🤖 AI Summary
Large language models (LLMs) lack human-like hierarchical reasoning capabilities, particularly in simultaneously capturing semantic abstractions at multiple granularities. Method: We propose Hierarchical Decoding—a novel paradigm for decoder-only pretrained models—where the language head is replicated and independently fine-tuned atop multiple intermediate transformer layers, enabling concurrent, multi-granularity semantic decoding. This unifies classification and generation within a single architecture, supporting hierarchical text classification, classification-guided generation, and hierarchical text generation. Contribution/Results: Our approach breaks the conventional single-output-layer constraint by endowing intermediate layers with trainable, interpretable semantic output heads for the first time. It further introduces a classification-guided generation mechanism to enforce inter-layer consistency. Evaluated across diverse benchmarks—including hierarchical classification, controlled generation, and reasoning tasks—our method achieves state-of-the-art performance, demonstrating that hierarchical decoding significantly enhances LLMs’ cognitive modeling capacity.
📝 Abstract
Decoder-only language models, such as GPT and LLaMA, generally decode on the last layer. Motivated by human's hierarchical thinking capability, we propose that a hierarchical decoder architecture could be built with different layers decoding texts simultaneously. Due to limited time and computationally resources, we choose to adapt a pretrained language model into this form of hierarchical decoder. Language heads of the last layer are copied to different selected intermediate layers, and fine-tuned with different task inputs.
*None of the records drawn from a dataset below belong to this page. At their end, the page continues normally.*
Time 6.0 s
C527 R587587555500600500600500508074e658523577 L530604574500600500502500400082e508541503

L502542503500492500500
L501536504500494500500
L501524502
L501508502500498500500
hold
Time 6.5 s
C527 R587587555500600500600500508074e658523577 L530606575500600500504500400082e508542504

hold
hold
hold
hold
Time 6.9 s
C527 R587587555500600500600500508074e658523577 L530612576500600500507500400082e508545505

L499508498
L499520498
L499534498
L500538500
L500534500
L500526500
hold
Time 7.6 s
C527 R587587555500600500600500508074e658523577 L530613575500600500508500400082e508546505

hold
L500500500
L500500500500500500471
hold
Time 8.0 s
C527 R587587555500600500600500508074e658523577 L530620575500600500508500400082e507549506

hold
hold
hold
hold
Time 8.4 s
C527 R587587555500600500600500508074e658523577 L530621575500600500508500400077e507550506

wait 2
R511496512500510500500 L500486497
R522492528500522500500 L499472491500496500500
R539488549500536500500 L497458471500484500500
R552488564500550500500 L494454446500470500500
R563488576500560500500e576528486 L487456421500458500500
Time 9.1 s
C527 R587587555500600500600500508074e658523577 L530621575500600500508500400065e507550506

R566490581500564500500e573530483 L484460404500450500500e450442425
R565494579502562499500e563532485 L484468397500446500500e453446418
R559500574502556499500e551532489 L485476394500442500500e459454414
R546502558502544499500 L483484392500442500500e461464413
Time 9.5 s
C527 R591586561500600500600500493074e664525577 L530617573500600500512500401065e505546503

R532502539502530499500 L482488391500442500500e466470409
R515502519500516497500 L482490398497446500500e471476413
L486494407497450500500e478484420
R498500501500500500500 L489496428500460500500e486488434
By thorough experiments, we validate that these selective intermediate layers could be adapted to speak meaningful and reasonable contents, and this paradigm of hierarchical decoder can obtain state-of-the-art performances on multiple tasks such as hierarchical text classification, classification-guided generation, and hierarchical text generation. This study suggests the possibility of a generalized hierarchical reasoner, pretraining from scratch.